Two years ago, we created the Peking University High School International Division as a laboratory to see if and how creativity can be taught in Chinese schools. In one week in early June, we moved all our students and staff down to Yangshuo, China to replicate the lifestyle and workplace of the creative class.  

In the mornings, we had our students go rock climbing or biking in the countryside, and in the afternoons we had them work in groups to teach at a local elementary school. 

In our first day, our students reacted the way you would expect Chinese students to respond. In the great outdoors, the students complained about the mud and bugs, and in the classroom, they lectured to their young children with the same intense monotony that they were lectured to when they were six years-old. A student group wanted to structure their class in the following manner: have the children take an English examination the first day, then do corrections the second day, and then re-take it again the next. (They told me they were joking, but I wasn’t amused.) 

That evening, we sat down with our students, and reflected on their experiences. We discussed things that work for some groups (getting the fifteen children to sit in circles, structuring lessons around playing games, building bonds with children and giving them individual attention), and things that needed to be improved upon (standing around the room looking bored, handing out gifts to students who got answers right, complaining about how loud and chaotic six year-olds are). 

After the teacher-facilitated reflection and discussion in the evening, each group would sit down by itself for two hours to tinker with its teaching strategy. One group threw out a lesson plan that would put some college courses to shame, and instead had their fifth grade class work in groups building cardboard models of houses.  Afterwards, they told us it was so much more challenging and strenuous to help their fifth graders work out group conflicts than to just lecture at them; also, the fifth graders were having so much fun they refused to go home. 

Many Chinese parents believe that if they want their kids to work hard at school then kids need to be pampered at home – and need above all else to avoid physical exertion.  Our students were working so hard at teaching in the classroom that we wanted them to relax by pushing themselves even harder in the mornings.
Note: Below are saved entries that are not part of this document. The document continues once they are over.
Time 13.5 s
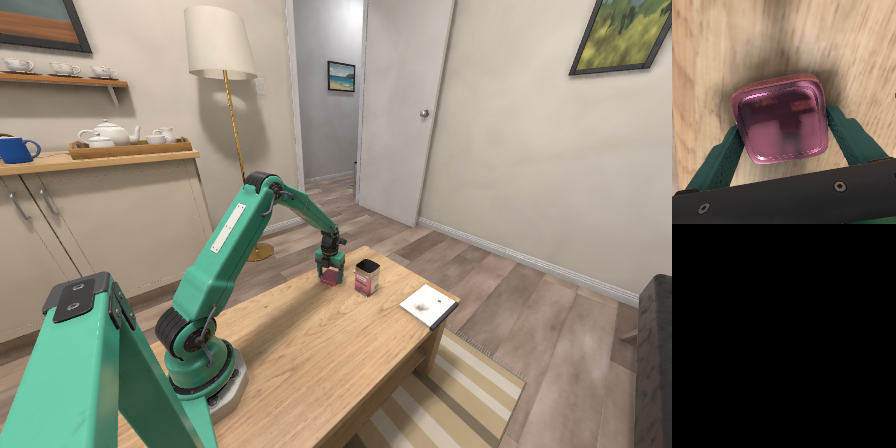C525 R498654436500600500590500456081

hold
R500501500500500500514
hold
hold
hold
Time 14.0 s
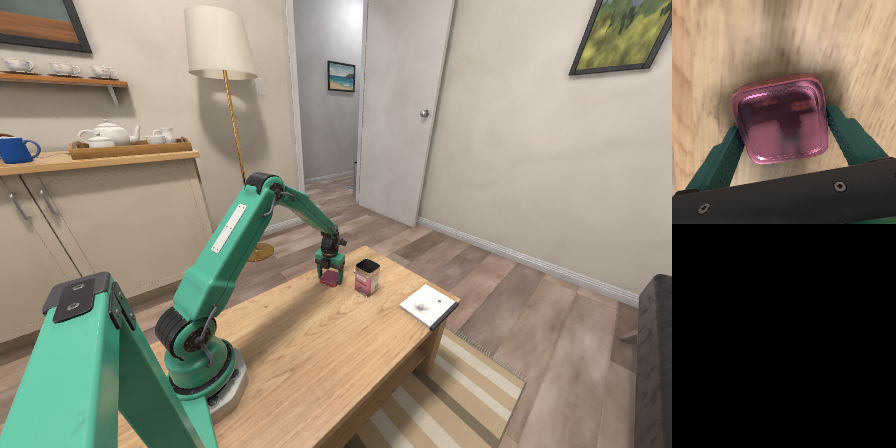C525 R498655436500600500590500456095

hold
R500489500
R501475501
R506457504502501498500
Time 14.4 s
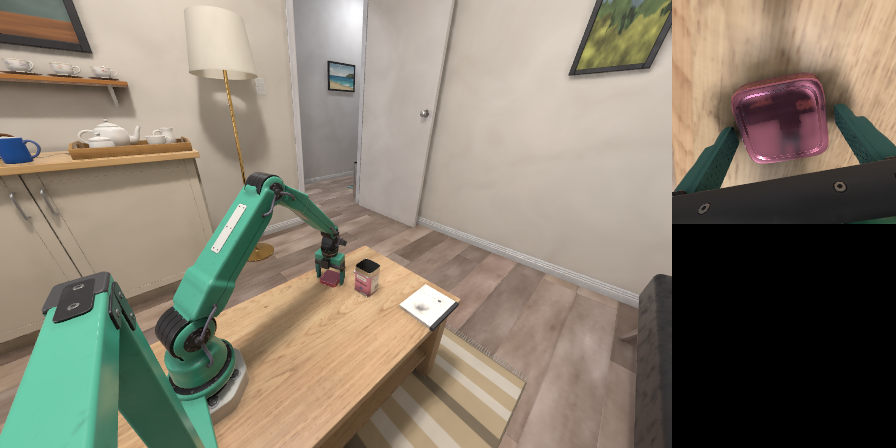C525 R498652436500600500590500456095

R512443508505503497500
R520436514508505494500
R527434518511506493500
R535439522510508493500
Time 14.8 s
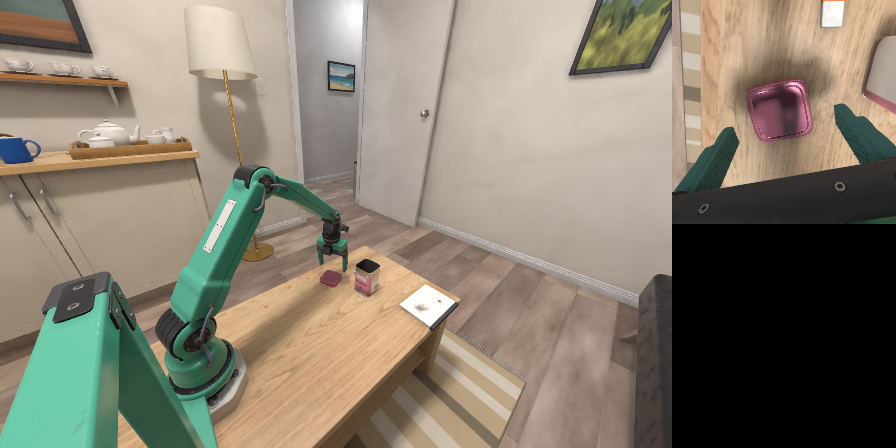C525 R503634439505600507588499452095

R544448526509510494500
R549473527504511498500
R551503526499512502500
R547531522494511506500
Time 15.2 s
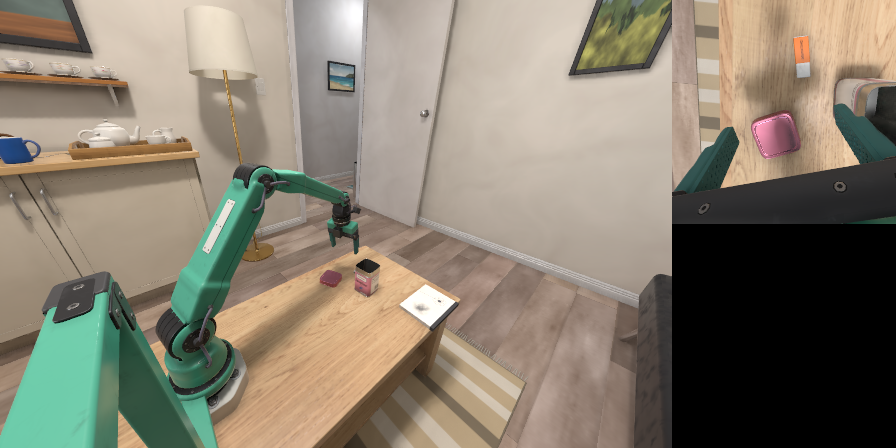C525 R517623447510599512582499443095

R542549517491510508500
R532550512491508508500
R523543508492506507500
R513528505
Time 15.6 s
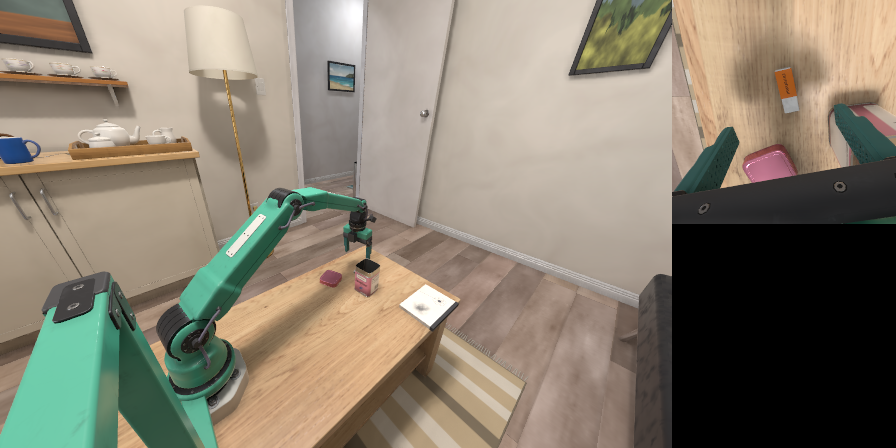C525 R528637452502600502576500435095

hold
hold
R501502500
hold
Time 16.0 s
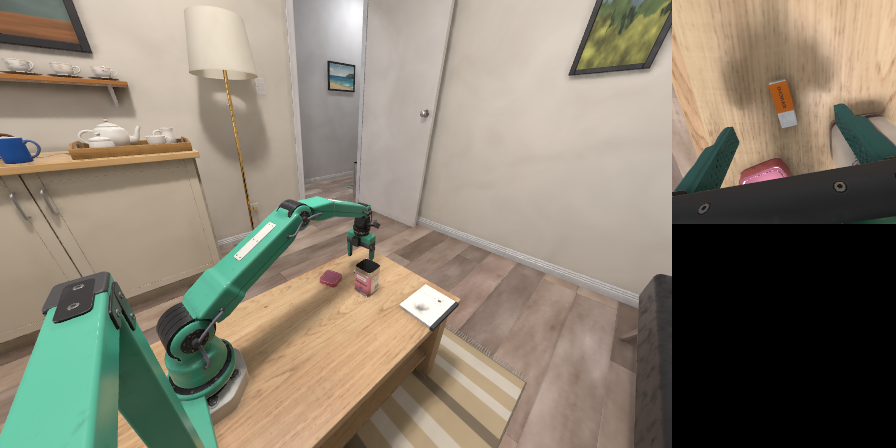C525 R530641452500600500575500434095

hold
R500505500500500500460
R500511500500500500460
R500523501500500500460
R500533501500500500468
We had a group of our students bike uphill for three hours one morning, and afterwards they bragged as much about their accomplishment as those who spent an hour overcoming their fear of heights and scaling a hilltop.       
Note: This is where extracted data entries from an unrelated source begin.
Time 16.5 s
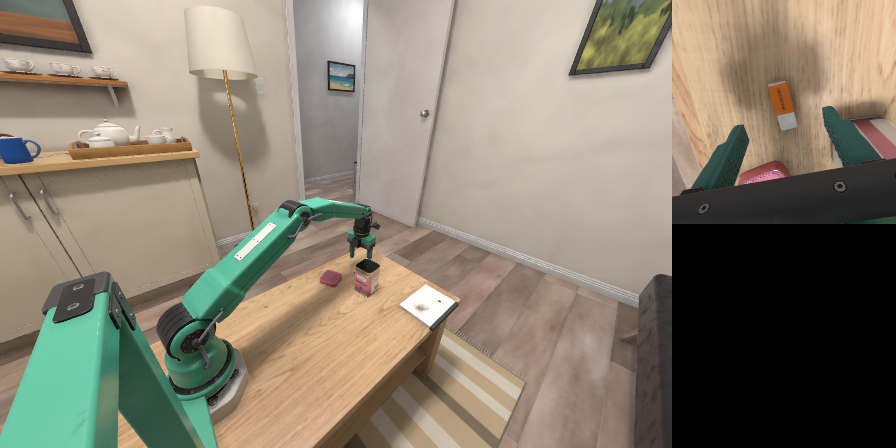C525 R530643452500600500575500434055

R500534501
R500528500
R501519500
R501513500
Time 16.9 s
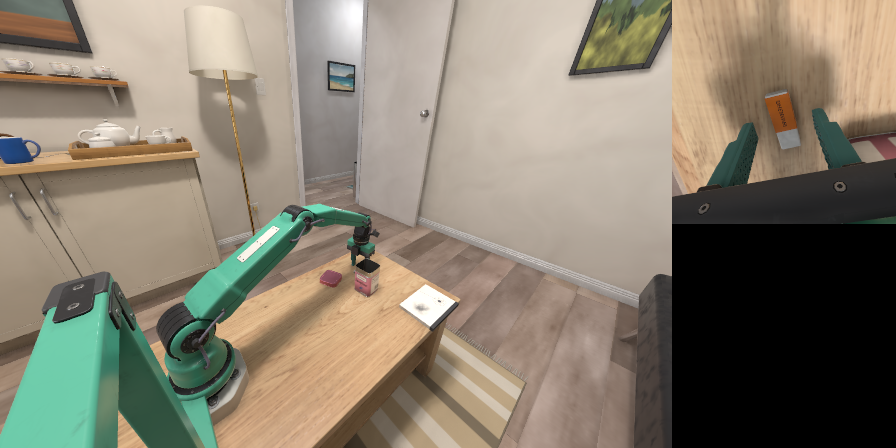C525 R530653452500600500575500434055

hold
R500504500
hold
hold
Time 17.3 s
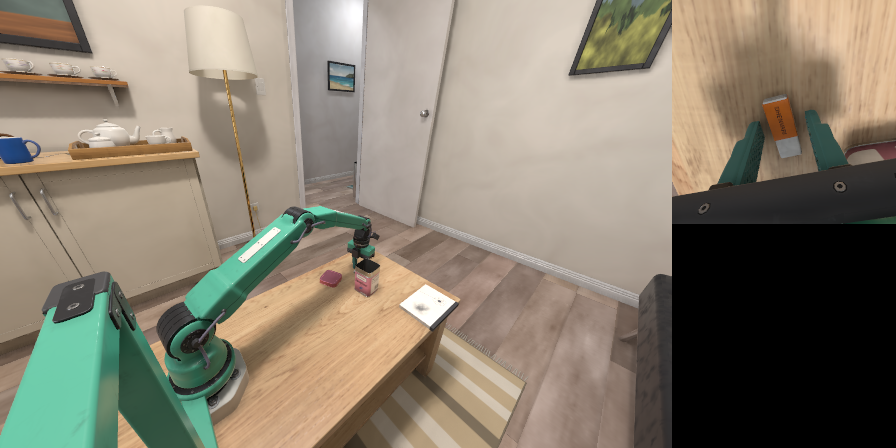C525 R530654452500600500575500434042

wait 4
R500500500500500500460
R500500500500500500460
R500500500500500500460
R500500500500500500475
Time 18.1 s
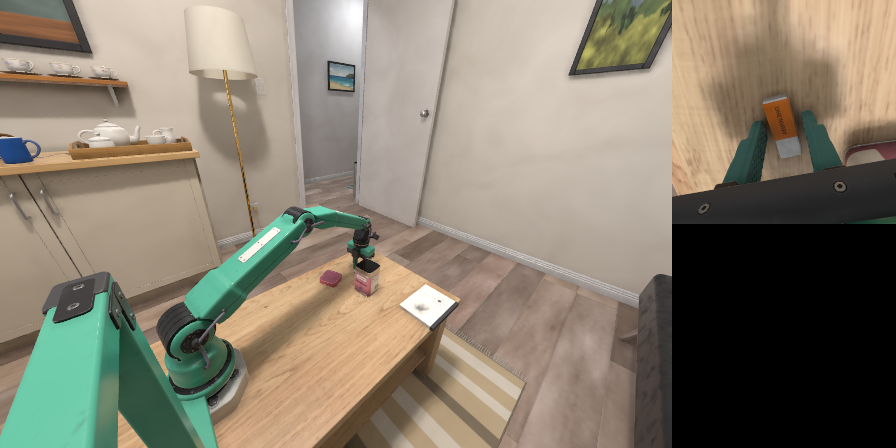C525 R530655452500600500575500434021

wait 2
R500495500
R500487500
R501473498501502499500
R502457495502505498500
At the end of the trip, we explained to our students how their Yangshuo experience will help them become the vanguard of China’s creative class. By understanding their classrooms as an ever changing dynamic of a group of distinct individuals with their own special needs and abilities, our students were learning to be effective managers. 
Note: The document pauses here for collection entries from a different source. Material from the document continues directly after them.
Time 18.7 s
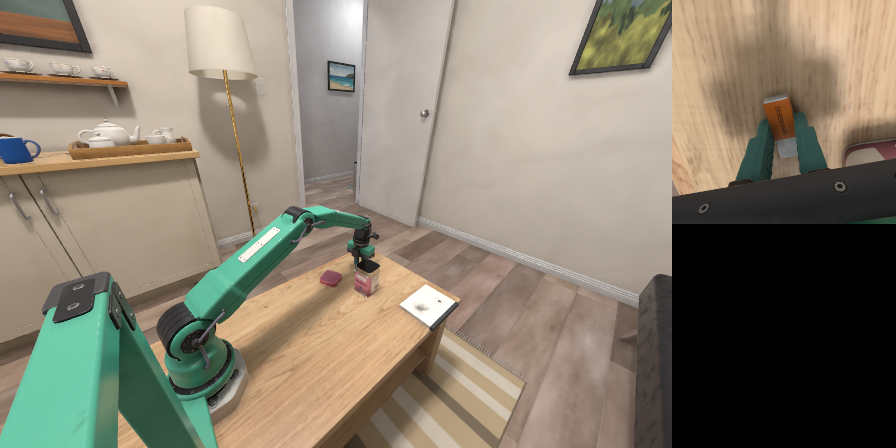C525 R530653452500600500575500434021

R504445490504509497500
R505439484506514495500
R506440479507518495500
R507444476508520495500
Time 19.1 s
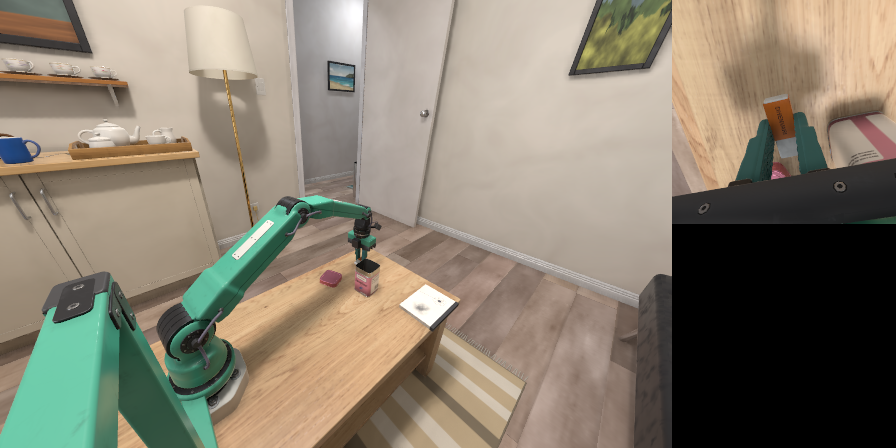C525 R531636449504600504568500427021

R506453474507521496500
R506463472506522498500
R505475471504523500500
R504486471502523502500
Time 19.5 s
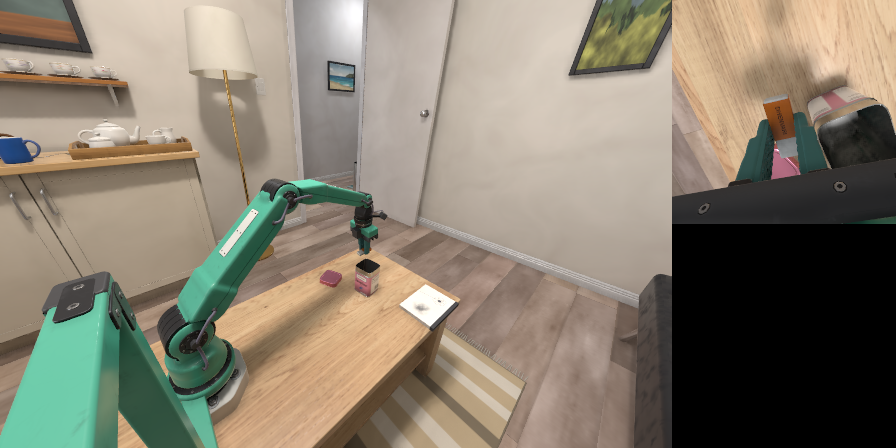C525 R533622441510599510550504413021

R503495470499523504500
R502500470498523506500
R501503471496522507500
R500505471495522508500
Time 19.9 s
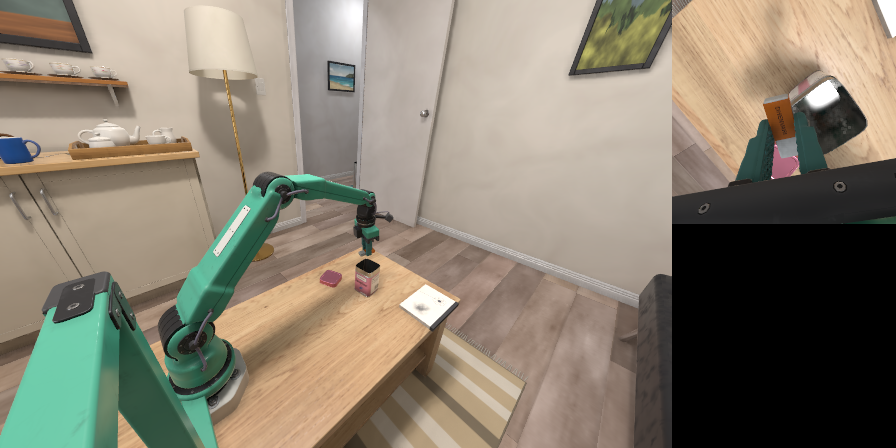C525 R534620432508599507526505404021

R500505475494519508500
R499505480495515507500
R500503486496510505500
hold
And by reflecting upon and discussing in groups their class performance, our students were internalizing this mental process, and thus becoming effective problem-solvers.  In his book Adapt, Tim Hartford explains that creativity comes not from inspiration, but from perspiration: figuring out what the problem is, trying a solution, honestly assessing the solution’s limitations, tinkering with the solution until it works – or just starting anew. 

But more than developing a knowledge base or a skill set, being part of the creative class means adopting a value system. It means wanting to go faster than you ever have on a mountain bike despite the mud and the rain; it means being scared and exhausted in the middle of a hill, and searching deep for the mental discipline and physical reserves to make it to the top; it means seeing into the minds of the elementary schoolchildren, and helping them see into the minds of others. 

As Richard Florida wrote in his book, creative individuals seek to live each moment to the fullest, always pushing themselves out of their comfort zone, and striving to be their individual best and beyond. And if China is to move forward, its schools need to move beyond the rigidity of tests and into the openness of experiences.